しかし、資源の無い日本が、さらなる経済発展や利便性を追及すれば、限界にぶつかります。先進国の中でも、経済が成熟し、少子高齢化の最先端を走る日本。日本のみならず、世界は経済至上主義から脱却し、省電力型経済構造と自然エネルギーへの転換に努める時が来たのではないでしょうか。今ここで人類にとってもはや手に負えない科学との共存から脱却しないと、本当に子供達の命が、地球が危ないのです。

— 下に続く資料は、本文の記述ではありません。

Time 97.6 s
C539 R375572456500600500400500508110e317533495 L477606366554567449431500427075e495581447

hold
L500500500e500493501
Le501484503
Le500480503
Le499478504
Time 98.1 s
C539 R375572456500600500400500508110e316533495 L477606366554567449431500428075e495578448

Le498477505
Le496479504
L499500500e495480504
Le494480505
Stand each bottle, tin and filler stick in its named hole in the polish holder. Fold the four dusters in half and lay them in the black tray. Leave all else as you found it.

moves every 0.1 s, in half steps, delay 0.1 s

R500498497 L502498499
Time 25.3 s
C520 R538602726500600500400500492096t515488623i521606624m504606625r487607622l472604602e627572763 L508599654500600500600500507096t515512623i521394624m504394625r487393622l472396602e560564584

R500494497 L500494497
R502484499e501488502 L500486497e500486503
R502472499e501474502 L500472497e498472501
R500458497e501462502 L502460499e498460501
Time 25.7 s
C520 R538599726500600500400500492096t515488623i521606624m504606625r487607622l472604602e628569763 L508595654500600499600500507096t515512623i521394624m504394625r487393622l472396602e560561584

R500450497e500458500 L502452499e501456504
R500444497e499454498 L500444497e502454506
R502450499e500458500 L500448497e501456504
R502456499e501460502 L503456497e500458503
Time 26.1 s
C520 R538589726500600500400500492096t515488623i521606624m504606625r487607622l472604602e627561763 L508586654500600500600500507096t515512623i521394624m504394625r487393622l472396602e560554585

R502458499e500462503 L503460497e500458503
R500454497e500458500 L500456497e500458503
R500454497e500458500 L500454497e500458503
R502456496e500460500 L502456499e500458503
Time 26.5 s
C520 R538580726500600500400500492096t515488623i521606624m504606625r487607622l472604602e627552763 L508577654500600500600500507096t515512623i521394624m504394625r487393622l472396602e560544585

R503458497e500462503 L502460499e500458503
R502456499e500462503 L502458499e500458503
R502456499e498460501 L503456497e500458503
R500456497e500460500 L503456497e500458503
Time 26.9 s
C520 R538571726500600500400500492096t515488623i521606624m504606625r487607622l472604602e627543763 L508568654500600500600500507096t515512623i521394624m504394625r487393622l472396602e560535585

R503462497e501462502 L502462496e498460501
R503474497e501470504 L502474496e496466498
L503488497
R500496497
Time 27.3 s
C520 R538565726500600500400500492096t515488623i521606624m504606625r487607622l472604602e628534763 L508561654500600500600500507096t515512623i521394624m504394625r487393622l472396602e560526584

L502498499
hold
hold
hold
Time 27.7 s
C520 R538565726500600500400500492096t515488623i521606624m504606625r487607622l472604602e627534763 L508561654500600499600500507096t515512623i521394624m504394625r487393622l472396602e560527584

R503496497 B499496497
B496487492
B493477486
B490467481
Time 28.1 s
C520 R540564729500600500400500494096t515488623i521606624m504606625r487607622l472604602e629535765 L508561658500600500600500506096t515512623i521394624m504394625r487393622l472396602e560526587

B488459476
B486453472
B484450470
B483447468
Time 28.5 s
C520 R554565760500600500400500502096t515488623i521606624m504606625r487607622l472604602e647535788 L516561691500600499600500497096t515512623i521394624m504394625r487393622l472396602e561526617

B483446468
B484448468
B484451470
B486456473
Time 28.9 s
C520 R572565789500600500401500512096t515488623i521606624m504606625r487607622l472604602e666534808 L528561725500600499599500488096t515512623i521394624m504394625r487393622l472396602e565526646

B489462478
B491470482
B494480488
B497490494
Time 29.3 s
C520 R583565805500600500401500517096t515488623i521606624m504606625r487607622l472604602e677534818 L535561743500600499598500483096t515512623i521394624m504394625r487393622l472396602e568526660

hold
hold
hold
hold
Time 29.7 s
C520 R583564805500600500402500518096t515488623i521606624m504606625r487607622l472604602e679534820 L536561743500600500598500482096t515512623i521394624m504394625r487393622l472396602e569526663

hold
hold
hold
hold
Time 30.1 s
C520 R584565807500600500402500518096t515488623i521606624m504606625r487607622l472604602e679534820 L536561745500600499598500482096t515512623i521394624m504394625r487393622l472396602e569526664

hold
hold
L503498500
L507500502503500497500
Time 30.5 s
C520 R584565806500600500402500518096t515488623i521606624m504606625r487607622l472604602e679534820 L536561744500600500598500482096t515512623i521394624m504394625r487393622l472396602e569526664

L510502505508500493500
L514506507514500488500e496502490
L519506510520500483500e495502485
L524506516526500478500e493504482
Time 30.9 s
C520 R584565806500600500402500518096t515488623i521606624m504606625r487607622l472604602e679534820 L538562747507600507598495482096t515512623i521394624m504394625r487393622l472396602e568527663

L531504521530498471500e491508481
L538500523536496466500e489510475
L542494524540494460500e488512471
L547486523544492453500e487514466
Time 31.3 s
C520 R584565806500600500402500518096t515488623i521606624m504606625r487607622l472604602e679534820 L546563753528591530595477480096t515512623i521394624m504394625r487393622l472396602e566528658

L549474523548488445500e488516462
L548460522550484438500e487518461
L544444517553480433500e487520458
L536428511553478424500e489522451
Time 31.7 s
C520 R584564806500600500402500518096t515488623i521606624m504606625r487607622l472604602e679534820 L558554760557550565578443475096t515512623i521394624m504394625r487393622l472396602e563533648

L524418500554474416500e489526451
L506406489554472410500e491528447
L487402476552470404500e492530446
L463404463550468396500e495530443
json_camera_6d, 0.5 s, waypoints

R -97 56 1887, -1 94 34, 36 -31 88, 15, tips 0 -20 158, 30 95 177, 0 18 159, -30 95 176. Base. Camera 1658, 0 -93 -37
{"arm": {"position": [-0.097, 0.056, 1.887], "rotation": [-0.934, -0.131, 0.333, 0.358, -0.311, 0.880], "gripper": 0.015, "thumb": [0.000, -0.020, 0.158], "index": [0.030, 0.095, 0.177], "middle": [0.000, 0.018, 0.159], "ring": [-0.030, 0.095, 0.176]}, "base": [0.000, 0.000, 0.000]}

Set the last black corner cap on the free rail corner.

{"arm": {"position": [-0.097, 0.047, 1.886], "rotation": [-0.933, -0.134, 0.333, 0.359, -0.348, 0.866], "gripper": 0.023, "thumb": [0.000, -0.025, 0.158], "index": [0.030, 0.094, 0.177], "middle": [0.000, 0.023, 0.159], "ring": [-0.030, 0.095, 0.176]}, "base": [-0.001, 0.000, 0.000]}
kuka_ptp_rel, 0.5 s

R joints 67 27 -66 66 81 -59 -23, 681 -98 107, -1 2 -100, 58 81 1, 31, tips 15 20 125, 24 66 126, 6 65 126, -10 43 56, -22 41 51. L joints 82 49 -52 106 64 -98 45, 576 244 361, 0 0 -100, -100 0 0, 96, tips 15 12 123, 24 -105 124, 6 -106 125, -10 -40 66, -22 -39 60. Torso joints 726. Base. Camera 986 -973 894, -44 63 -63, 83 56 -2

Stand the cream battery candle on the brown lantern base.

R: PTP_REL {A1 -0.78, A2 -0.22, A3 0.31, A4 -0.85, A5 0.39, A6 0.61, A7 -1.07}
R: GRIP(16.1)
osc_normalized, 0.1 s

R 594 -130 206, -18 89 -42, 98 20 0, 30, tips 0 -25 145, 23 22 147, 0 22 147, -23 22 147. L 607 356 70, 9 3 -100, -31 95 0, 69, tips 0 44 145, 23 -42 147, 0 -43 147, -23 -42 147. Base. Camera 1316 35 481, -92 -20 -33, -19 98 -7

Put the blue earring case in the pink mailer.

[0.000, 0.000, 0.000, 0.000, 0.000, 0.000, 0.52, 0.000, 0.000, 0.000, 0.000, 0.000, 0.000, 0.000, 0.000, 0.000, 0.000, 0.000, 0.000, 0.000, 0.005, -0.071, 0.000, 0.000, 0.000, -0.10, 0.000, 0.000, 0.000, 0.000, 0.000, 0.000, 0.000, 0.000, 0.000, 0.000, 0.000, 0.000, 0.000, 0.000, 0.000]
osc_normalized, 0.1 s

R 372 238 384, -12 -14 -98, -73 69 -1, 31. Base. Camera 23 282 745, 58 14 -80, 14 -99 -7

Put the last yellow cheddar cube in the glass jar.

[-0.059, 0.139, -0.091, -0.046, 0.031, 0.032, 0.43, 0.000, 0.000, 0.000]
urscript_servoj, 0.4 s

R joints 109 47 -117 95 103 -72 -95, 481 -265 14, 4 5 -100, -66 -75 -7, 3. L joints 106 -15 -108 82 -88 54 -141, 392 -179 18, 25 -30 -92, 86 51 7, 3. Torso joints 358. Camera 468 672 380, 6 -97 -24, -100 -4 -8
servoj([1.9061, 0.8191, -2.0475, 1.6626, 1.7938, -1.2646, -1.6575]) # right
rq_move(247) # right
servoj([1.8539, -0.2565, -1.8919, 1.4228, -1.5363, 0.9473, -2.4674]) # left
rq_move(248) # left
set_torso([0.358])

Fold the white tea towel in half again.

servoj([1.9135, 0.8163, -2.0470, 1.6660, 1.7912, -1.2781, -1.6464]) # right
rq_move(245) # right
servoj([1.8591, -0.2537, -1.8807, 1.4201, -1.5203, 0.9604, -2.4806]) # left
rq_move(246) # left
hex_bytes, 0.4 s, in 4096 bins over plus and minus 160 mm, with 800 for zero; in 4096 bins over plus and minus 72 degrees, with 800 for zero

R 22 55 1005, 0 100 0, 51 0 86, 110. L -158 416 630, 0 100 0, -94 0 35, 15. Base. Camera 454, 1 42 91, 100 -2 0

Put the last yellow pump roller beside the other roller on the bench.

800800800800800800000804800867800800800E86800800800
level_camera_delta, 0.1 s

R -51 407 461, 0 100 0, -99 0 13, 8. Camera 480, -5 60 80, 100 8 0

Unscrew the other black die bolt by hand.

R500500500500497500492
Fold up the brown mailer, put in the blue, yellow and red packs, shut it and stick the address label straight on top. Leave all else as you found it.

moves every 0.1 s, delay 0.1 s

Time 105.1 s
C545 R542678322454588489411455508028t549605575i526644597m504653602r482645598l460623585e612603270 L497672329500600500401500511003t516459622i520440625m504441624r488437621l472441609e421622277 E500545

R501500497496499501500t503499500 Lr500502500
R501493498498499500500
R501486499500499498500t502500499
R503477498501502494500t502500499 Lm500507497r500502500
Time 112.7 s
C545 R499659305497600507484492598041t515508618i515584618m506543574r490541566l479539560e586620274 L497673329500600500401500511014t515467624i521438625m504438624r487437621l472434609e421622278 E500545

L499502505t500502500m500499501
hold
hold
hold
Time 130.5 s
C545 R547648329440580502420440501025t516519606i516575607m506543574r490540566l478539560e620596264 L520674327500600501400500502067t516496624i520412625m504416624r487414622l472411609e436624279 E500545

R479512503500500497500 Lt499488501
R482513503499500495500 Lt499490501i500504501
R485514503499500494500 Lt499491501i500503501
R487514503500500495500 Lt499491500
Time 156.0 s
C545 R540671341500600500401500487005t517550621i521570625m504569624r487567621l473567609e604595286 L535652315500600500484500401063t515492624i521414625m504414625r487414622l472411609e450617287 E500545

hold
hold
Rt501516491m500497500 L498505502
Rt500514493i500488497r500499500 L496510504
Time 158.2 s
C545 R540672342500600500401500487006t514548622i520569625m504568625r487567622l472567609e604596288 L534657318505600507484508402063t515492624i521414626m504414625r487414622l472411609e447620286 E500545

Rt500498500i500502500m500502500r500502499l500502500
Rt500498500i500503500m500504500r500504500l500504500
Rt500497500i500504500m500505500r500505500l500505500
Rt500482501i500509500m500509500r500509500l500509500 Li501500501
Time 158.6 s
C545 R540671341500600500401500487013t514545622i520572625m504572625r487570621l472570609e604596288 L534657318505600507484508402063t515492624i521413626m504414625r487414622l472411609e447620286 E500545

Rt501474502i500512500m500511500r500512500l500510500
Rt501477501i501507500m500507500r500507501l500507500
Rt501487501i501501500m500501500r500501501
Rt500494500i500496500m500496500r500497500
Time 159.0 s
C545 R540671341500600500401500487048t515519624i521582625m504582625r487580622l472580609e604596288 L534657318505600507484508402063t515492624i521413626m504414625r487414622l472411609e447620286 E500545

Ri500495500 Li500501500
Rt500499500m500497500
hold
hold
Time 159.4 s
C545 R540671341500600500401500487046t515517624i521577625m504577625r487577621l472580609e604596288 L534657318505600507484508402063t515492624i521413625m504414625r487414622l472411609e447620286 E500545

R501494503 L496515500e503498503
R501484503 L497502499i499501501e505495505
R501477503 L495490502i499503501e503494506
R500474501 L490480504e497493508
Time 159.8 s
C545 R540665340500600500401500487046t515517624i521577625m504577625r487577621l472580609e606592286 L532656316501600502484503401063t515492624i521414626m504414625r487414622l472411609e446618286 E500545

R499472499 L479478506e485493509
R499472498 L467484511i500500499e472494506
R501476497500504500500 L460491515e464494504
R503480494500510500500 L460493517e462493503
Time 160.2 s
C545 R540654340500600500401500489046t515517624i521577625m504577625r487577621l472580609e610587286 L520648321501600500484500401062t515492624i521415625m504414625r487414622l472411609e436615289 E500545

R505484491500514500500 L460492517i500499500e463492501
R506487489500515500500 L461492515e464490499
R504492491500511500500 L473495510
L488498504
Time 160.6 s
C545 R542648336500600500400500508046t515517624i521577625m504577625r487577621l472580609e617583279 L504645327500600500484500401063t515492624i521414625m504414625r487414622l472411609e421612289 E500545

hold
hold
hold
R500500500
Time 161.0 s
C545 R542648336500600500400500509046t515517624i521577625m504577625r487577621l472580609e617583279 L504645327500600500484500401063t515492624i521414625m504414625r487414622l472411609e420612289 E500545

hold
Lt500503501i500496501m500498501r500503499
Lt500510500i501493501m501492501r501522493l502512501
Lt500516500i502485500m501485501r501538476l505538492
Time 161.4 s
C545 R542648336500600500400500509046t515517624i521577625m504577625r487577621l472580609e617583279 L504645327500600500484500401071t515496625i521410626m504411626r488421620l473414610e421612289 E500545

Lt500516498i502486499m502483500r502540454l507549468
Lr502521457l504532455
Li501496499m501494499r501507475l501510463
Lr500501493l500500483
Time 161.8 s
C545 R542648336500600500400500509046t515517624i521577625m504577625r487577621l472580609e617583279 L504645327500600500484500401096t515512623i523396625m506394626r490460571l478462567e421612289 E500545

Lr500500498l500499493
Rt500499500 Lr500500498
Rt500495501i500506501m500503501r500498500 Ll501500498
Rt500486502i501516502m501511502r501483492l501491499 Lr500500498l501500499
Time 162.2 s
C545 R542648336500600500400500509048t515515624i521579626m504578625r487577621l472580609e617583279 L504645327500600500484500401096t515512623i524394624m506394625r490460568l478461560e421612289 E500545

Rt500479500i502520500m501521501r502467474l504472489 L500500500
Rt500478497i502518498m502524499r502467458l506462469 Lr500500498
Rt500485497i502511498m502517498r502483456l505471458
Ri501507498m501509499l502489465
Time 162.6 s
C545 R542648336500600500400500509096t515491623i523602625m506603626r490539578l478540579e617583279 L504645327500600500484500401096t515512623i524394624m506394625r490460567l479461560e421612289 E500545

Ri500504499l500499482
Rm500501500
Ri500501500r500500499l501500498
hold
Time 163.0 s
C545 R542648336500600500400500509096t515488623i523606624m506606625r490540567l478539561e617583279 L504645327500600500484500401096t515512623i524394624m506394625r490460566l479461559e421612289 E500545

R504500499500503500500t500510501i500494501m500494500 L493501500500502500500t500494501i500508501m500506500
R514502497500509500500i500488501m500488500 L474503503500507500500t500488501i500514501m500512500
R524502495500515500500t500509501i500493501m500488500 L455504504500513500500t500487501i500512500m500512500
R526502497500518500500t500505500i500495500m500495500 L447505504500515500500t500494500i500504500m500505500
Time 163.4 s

欧州では、2050年頃までに自然エネルギーにより全てのエネルギー需要を賄う「自然エネルギー100%シナリオ」が公表されました。福島の原子力事故は不幸な出来事でしたが、「ポスト・フクシマ」として、世界的な脱原発の動きと自然エネルギー市場拡大の礎になれば喜ばしいことです。

そして今、原発事故に恐怖した日本人は、自然エネルギーへの転換を図るのか、再び従来型エネルギーに回帰することを是とするのか、国民一人ひとりの決断が問われています。

米国では、1979年にスリーマイル島原発が事故を起こしてから30年間凍結していた原子力発電所の新規建設を再開しようとしています。

「9.11」により米国の安全神話は崩れました。そして「3.11」では、原子力発電の安全神話を崩壊させ、科学技術の力ではエネルギー問題を解決できないこと、そして成長至上主義の限界を示しました。日米共に、もう欲張るのはやめ、即刻核燃料サイクルから撤退し、省エネ施策を進め、エネルギー利用の効率化と自然エネルギーの推進を中心とした国策の早期実現を、国民の声で可能にしようではありませんか。

もう一度作品を眺めてください。画面中央からやや下方に差し伸べられた女性の腕は国境を越えた地球人としての認識を持ってよりよい世界を共に築きたいという作家の思い、一筋の希望と勇気を象徴しているのです。

どんな形であれ、まずは自分の良心に従って行動を起こしましょう。